開発環境のアクセス制限を柔軟かつセキュアにしてくれたCloudflare Access

ツール導入前の課題

従来のIPアドレスに基づくアクセス制限は、その単純さから選ばれていましたが、最近のオフィス移転に伴い、固定IPアドレスの利用が不可能になりました。この変化は、セキュリティとアクセシビリティのバランスを再考させる重要な要因となりました。特に以下のような課題がありました。

• 固定IPアドレスの喪失：オフィス移転により、以前に利用していた固定IPアドレスが使えなくなり、IPベースのアクセスリストを維持することが不可能になりました。
• 動的なIPアドレスの問題：リモートワーカーのIPアドレスは頻繁に変わるため、IPベースのアクセスリストを常に更新する必要がありました。この作業はSREチームが担当しており、変更箇所が多いため手間がかかっていました。

どのような状態を目指していたか

ユーザーの身元を検証し、セキュアなアクセスを保証するZero Trustセキュリティモデルを採用できるようになりました。また、Cloudflareのグローバルネットワークを利用することで、パフォーマンスの向上とダウンタイムの低減を図ることができました。

• AWS ALBのOpenID Connect認証

導入にかかる手間が少なく、既存設定と干渉しないことです。

AWS ALBの既存設定をほとんど変更せずに導入できたことです。

改善したかった課題はどれくらい解決されたか

当社のセキュリティとアクセス管理を大きく向上させました。

どのような成果が得られたか

初期の設定や運用にはいくつかの課題がありましたが、それらを解決することで、より柔軟かつ安全な開発環境を実現することができました。

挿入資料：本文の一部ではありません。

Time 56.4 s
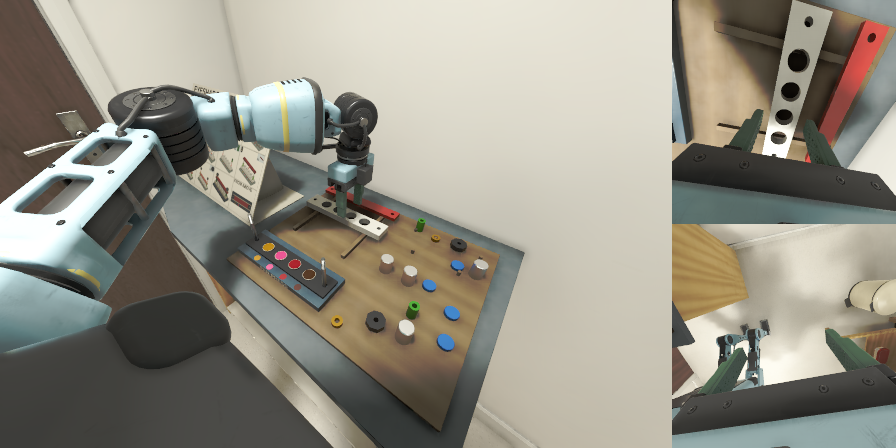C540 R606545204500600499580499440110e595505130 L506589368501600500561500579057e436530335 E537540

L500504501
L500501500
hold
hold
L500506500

• 苦労した点1: AWS S3の静的ウェブホスティング機能との共存

私達の開発環境では一部のサービスがAWS S3の静的ウェブホスティング機能を使用しておりHTTPでのアクセスが必要となりました。しかし、CloudflareでのSSL証明書管理はFull(Strict)モードが必要となり、HTTPS通信が必須となります。 この問題はConfiguration Rulesを使用して特定ホストへのアクセスだけSSL/TLS設定をFlexibleに変更するという設定を行うことで回避しました。

• 苦労した点2: 特定のホストへのIPアクセス制限

特定のホストだけをIPアドレスでアクセス制限したい場合、Cloudflareでグループを作成し、Bypassルールを設定しましたが、期待通りに機能しませんでした。ページ表示は可能でしたが、バックエンドへの通信時に認証画面へリダイレクトされてしまう問題が発生しました。この問題は、該当サービスのみDNS ProxyをオフにしてCloudflareを経由させないことで回避しました。

• 苦労した点3: curlなどのツールからのAPI呼び出し

curlなどのツールを使用してAPIを呼び出すと、認証画面にリダイレクトされる問題が発生しました。これを解決するために、サービストークンを発行し、リクエストヘッダに付与する方法を採用しました。Cloudflare Accessのルールを設定する際には、サービストークンを含んだアクセスを許可するルールを設定しました。このとき、ルールのアクションとしてServiceAuthを選択する必要があります。

弊社のような小規模開発チームであれば無料プランから利用することができるため、非常におすすめなツールです。